Big storms and fracking: what's at stake?

Here in Washington, D.C. the winds are fast, furious, and loud as we await the brunt of Hurricane Sandy. Winds have been clocked up to 90 mph as the storm hits land with the lowest pressure ever recorded in the northeast. Images of a crane dangling off a Manhattan skyscraper are as scary as the reports that flooding will occur as far north as Vermont and New Hampshire.

West Virginia, Pennsylvania, and eastern Ohio are all expected to be hit by the storm. What could it mean for fracking sites in the Marcellus shale?

One of the greatest risks at these sites are spills and what is called "stormwater runoff." 

Under the Clean Water Act, there is something called the Spill Prevention, Control, and Countermeasure (SPCC) rule which includes requirements for oil spill prevention, preparedness, and response to prevent oil discharges to navigable waters and adjoining shorelines. The rule requires specific facilities to prepare, amend, and implement spill prevention plans. Sounds like a no-brainer. But in Fiscal Year 2011, EPA officials visited 120 sites oil and gas development sites and found 105 were out of compliance-- 87.5%. (Note: these do not have to be oil production sites. For example, natural gas pads may have enough fuel for drill rigs stored on site to trigger this requirement.)

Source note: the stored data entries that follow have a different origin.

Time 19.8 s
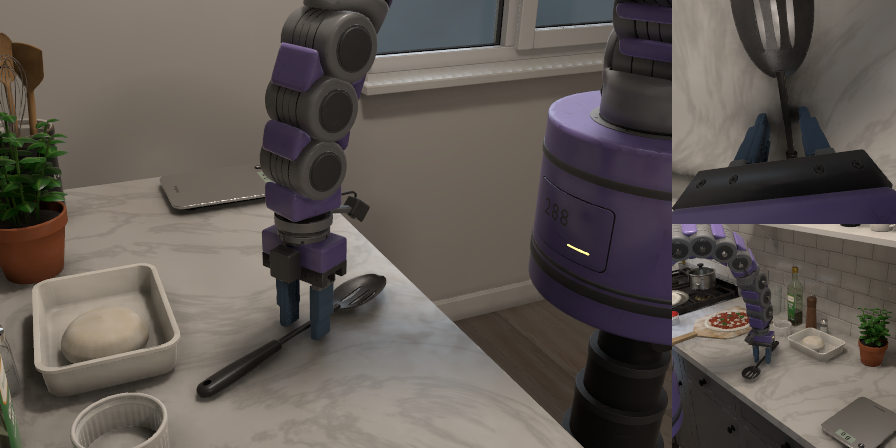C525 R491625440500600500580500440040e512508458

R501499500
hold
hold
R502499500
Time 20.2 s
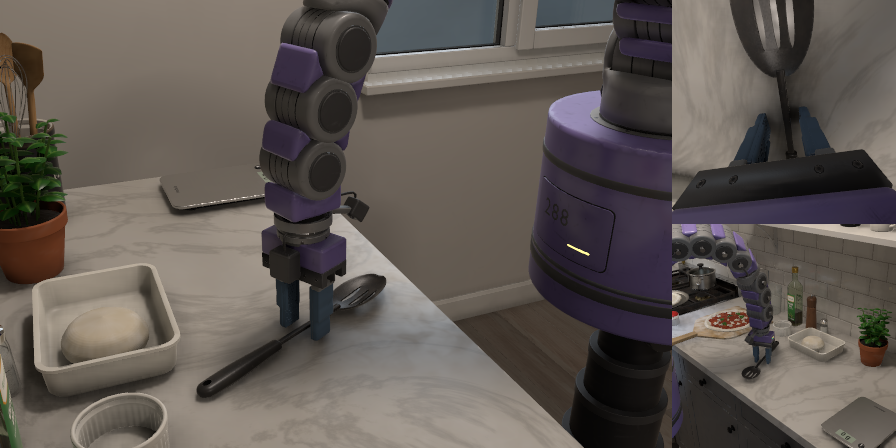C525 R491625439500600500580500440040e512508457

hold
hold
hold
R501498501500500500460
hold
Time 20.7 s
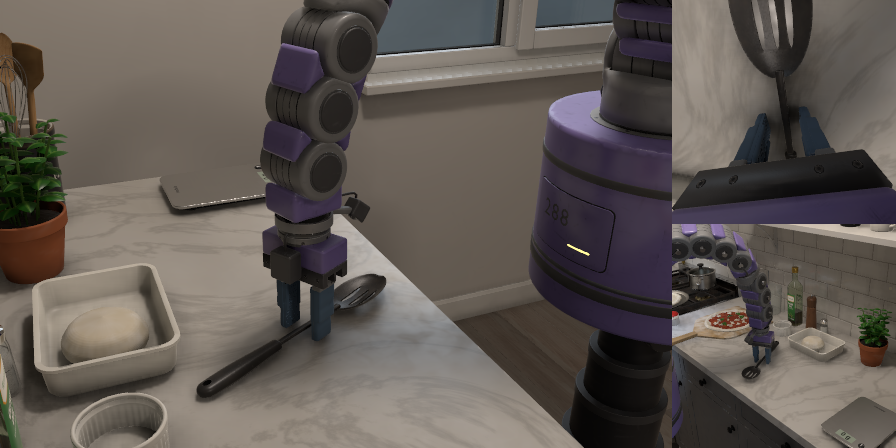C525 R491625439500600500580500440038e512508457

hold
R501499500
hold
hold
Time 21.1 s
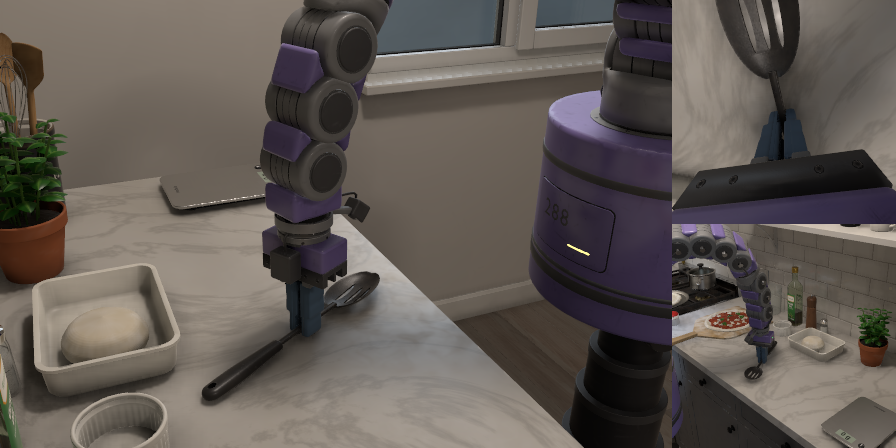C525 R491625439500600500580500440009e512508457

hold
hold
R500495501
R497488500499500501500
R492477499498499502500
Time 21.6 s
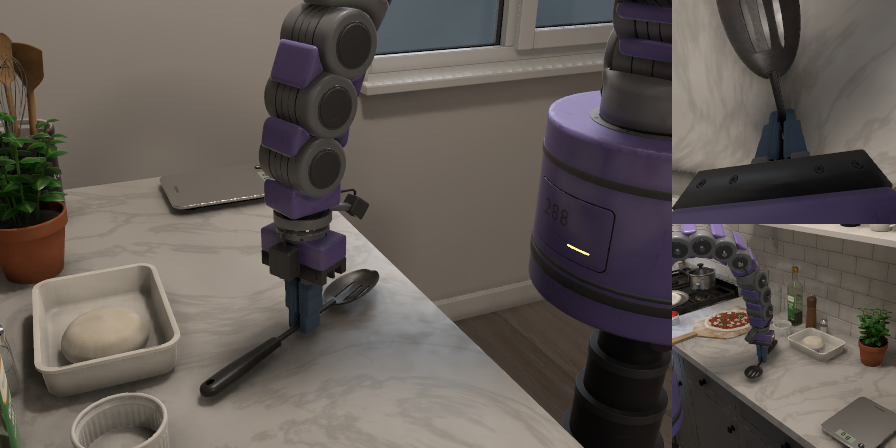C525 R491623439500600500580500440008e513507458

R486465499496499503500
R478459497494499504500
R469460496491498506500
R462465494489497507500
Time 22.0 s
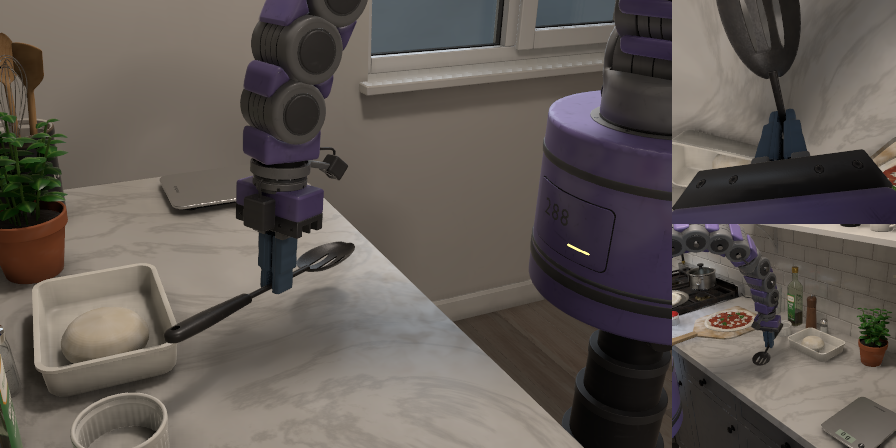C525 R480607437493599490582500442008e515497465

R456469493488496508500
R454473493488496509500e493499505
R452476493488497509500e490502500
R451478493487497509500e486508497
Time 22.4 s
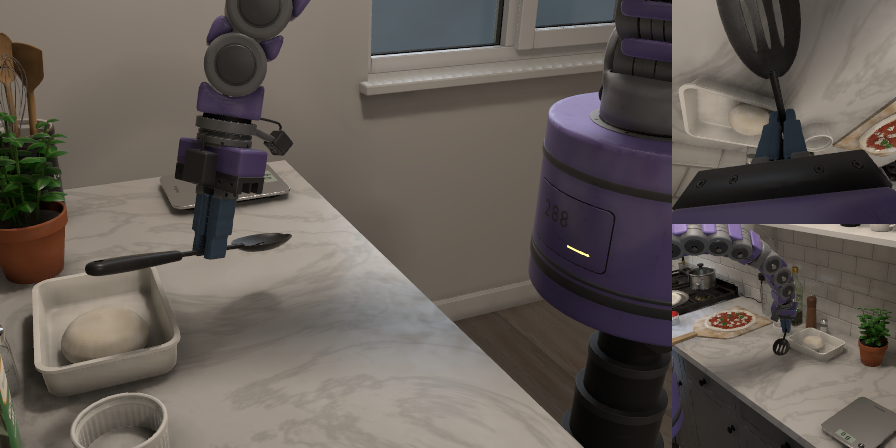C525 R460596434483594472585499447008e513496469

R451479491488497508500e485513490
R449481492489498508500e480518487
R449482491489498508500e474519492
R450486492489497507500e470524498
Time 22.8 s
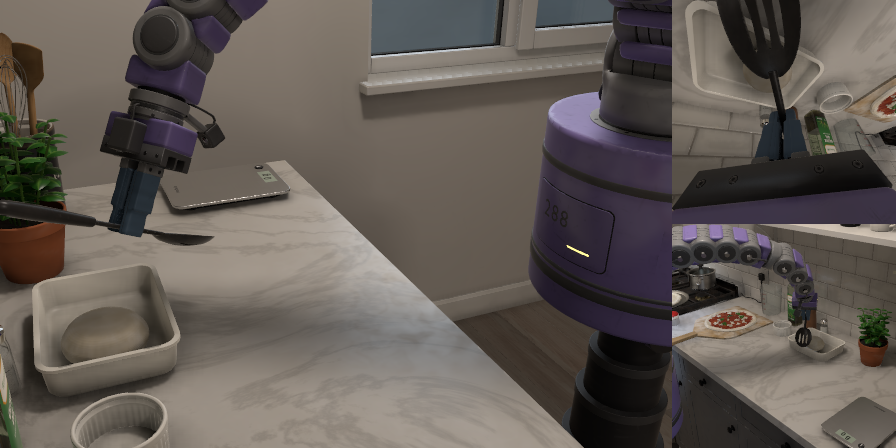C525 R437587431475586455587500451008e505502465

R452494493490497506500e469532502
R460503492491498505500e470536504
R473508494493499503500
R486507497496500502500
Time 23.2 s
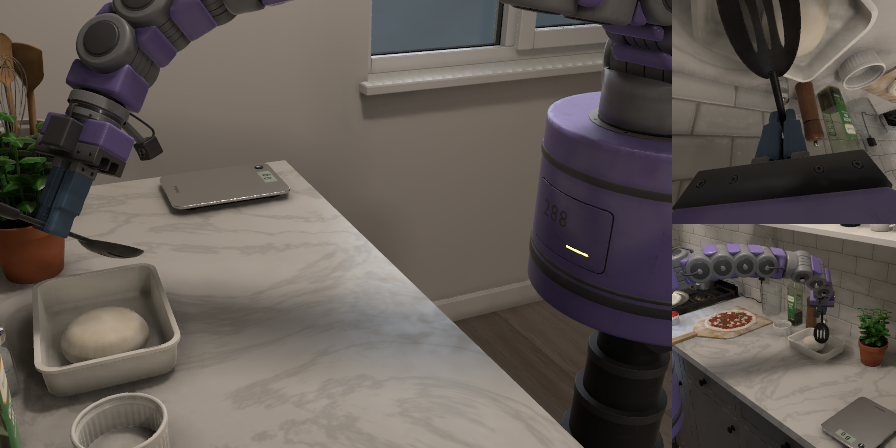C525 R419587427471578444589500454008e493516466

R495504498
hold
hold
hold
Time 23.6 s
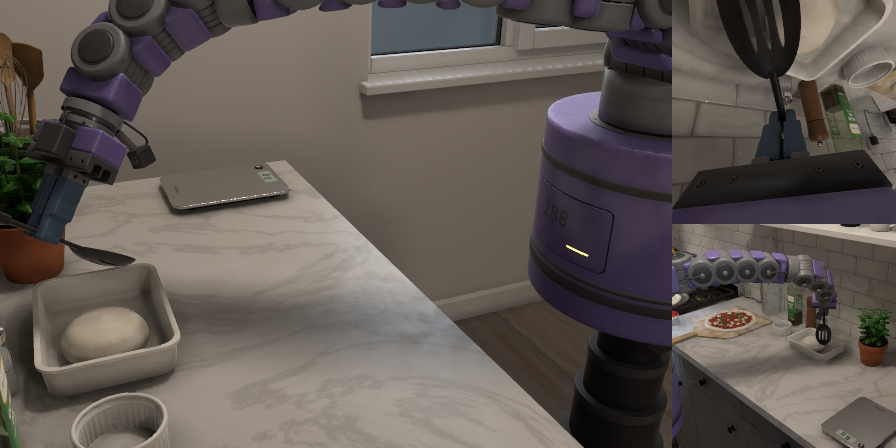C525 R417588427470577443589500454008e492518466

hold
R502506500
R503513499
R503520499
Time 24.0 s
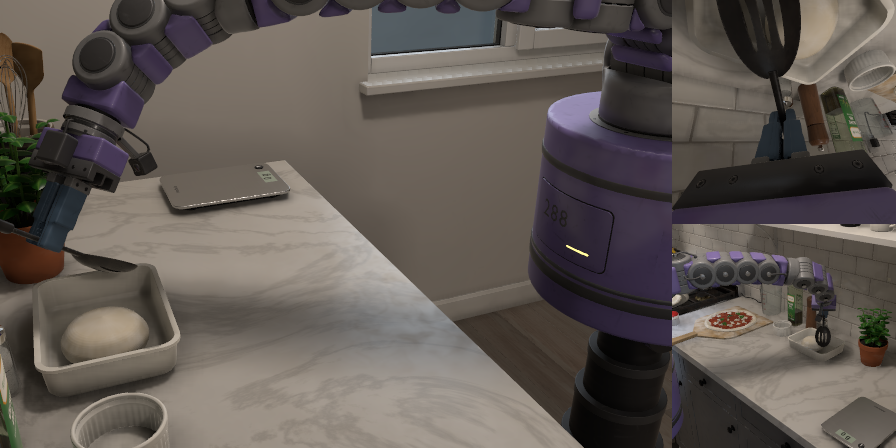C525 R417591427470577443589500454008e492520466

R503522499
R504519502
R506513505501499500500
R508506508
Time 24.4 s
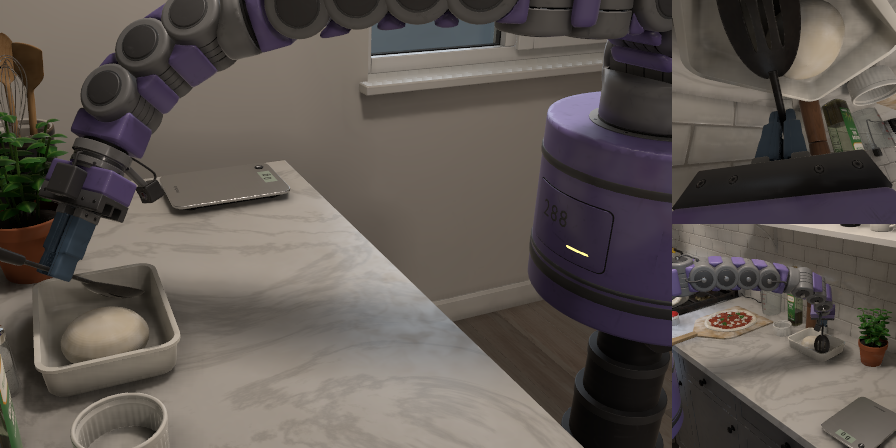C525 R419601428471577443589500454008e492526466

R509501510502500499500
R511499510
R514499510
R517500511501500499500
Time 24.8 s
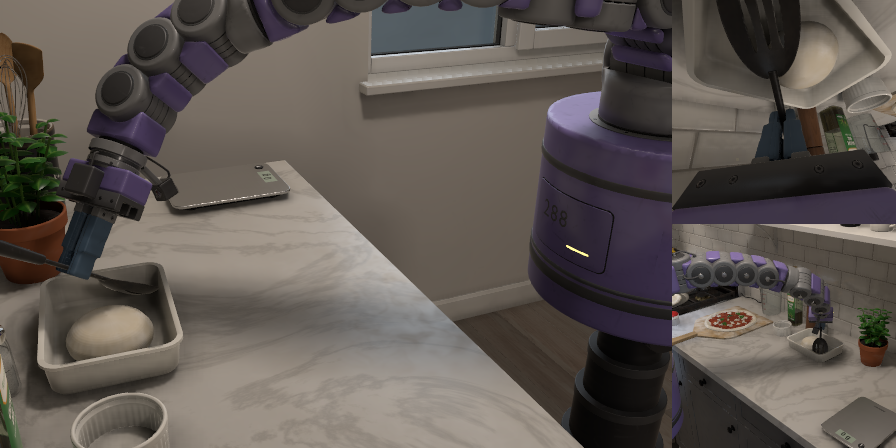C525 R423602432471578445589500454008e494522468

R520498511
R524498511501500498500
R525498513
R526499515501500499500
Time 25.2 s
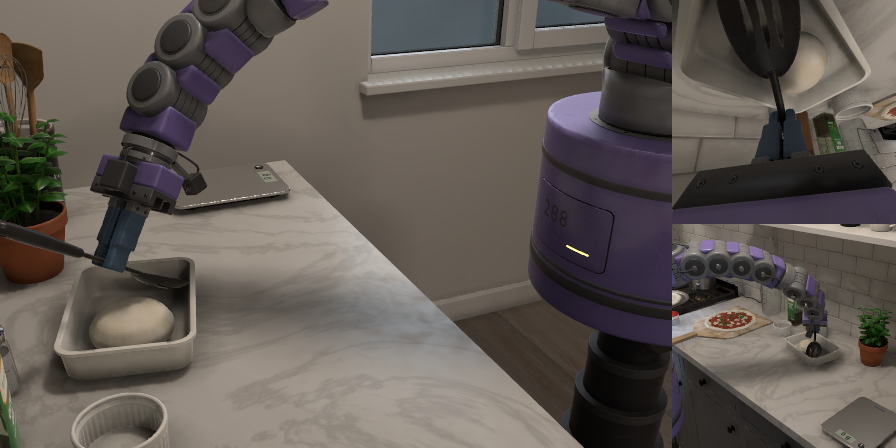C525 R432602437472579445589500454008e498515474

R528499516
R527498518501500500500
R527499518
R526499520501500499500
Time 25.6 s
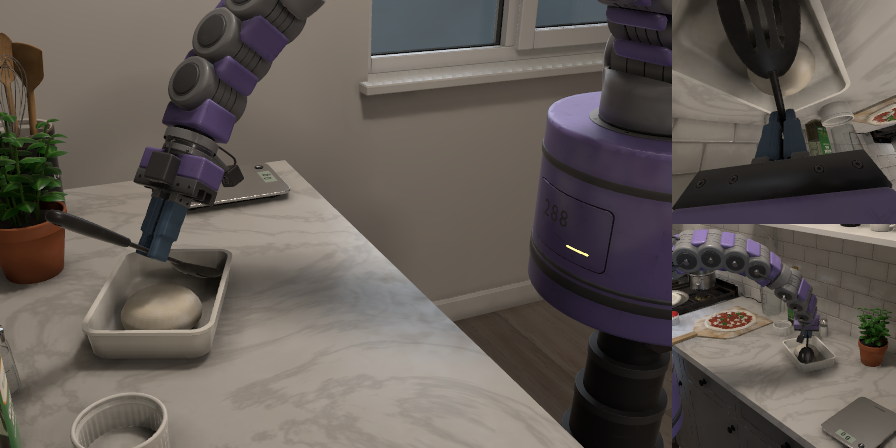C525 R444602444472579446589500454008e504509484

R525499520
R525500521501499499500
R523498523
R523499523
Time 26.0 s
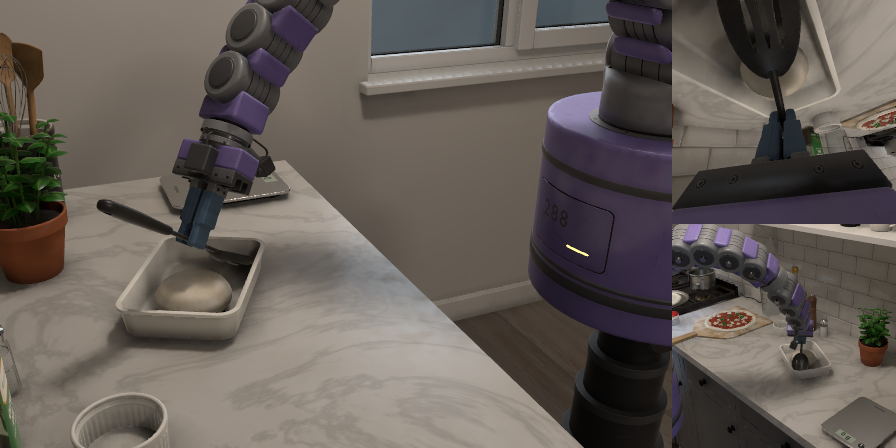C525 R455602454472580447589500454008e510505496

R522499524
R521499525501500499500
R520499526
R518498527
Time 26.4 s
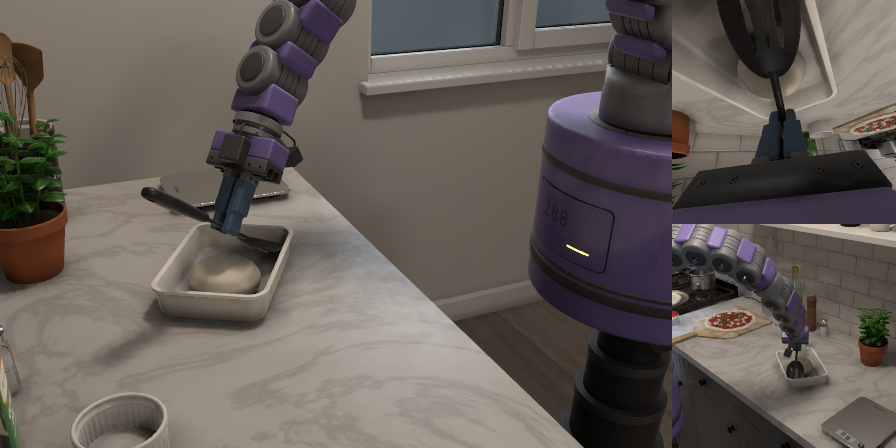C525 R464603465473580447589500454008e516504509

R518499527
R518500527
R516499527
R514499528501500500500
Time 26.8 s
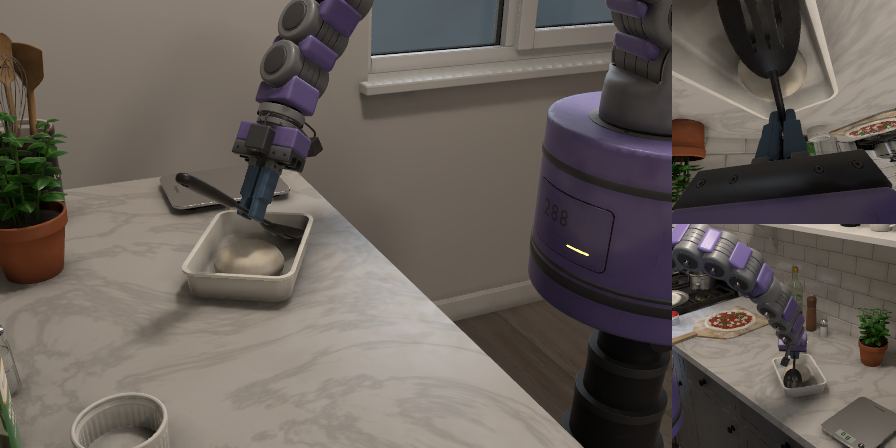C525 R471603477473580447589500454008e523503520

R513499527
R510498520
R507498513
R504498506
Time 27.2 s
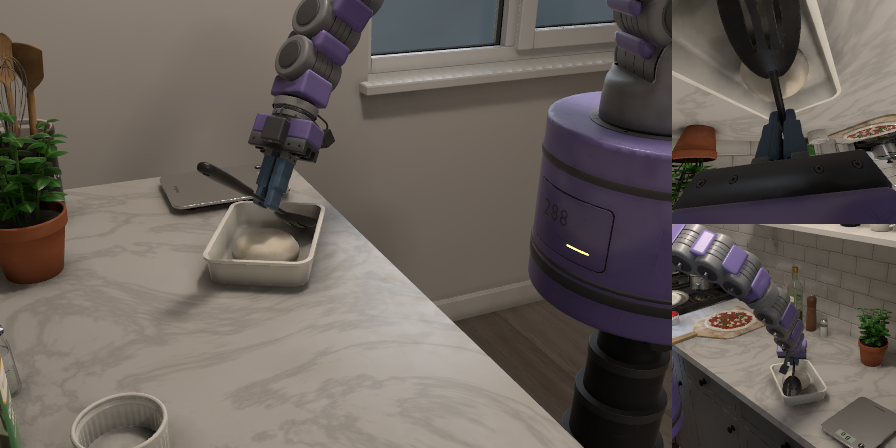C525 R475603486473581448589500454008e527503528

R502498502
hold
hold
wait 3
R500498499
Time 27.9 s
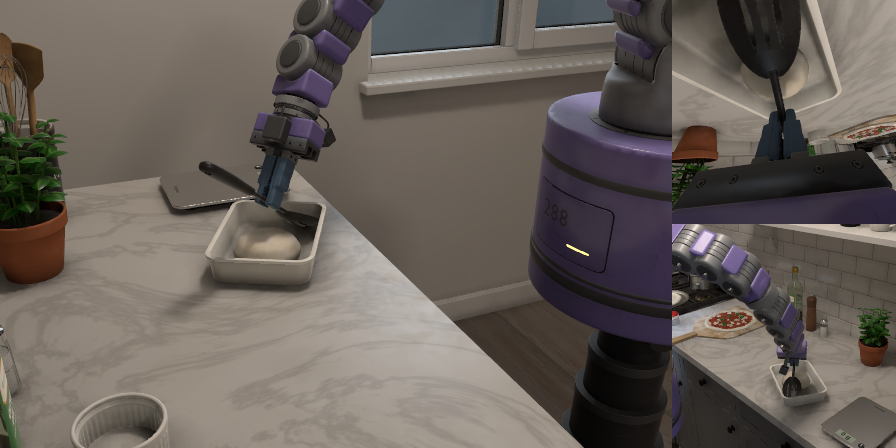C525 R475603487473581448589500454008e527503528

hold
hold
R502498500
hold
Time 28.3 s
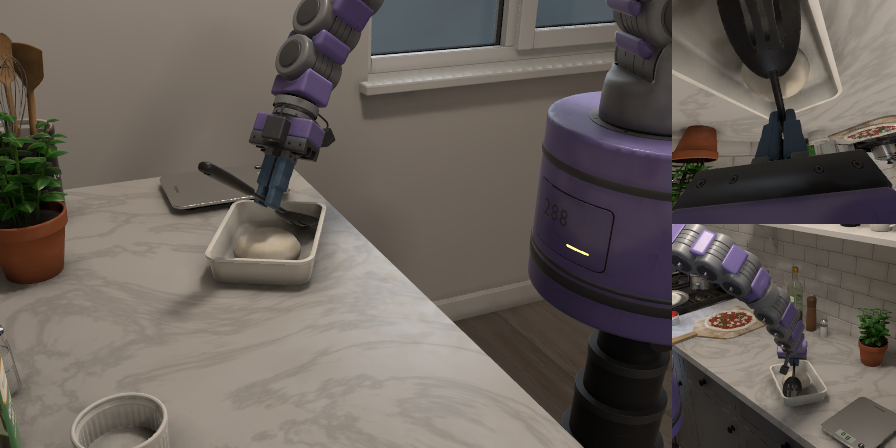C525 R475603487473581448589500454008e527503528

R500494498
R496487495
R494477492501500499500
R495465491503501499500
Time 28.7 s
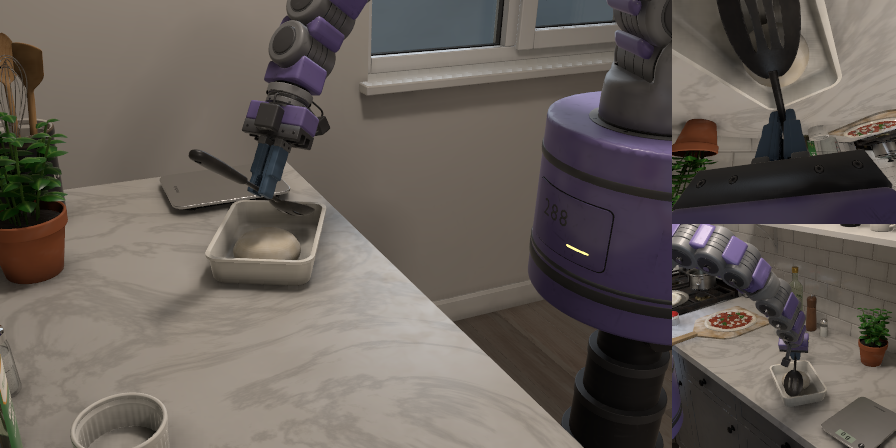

Almost every single oil and gas site inspected lacked a mandatory spill prevention plan meant to protect our rivers and streams. This is an unacceptable flouting of our environmental laws.

In addition to a spill prevention plan, oil and gas companies should have something called a Storm Water Pollution Prevention Plan. During a rainstorm, flowing water can pick up pollutants along the way, including toxic materials like fracking chemicals or fracking waste. Most companies are required by the Clean Water Act to get a stormwater permit by submitting a Storm Water Pollution Prevention Plan outlining precautions the company will take to avoid illegal discharge of pollutants and impacts to nearby rivers and streams. Ensuring prevention of stormwater run-off is not rocket science. It requires simple measures such as sufficient berms and containment systems. But the oil and gas industry is exempt from having to get a permit for uncontaminated stormwater discharges, which means regulators do not have to approve a pollution prevention plan--or even see if a company really has one for each site.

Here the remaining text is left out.